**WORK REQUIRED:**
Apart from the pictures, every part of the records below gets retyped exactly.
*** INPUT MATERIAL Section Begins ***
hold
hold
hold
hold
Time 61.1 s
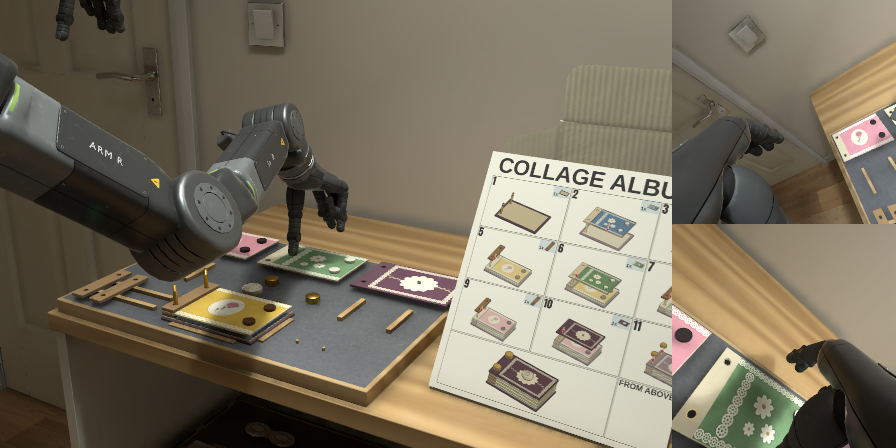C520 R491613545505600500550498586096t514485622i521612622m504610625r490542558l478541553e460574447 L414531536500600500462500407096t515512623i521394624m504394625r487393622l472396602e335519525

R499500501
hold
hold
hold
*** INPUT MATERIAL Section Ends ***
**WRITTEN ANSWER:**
hold
hold
hold
hold
Time 61.1 s
C520 R491613545505600500550498586096t514485622i521612622m504610625r490542558l478541553e460574447 L414531536500600500462500407096t515512623i521394624m504394625r487393622l472396602e335519525

R499500501
hold
hold
hold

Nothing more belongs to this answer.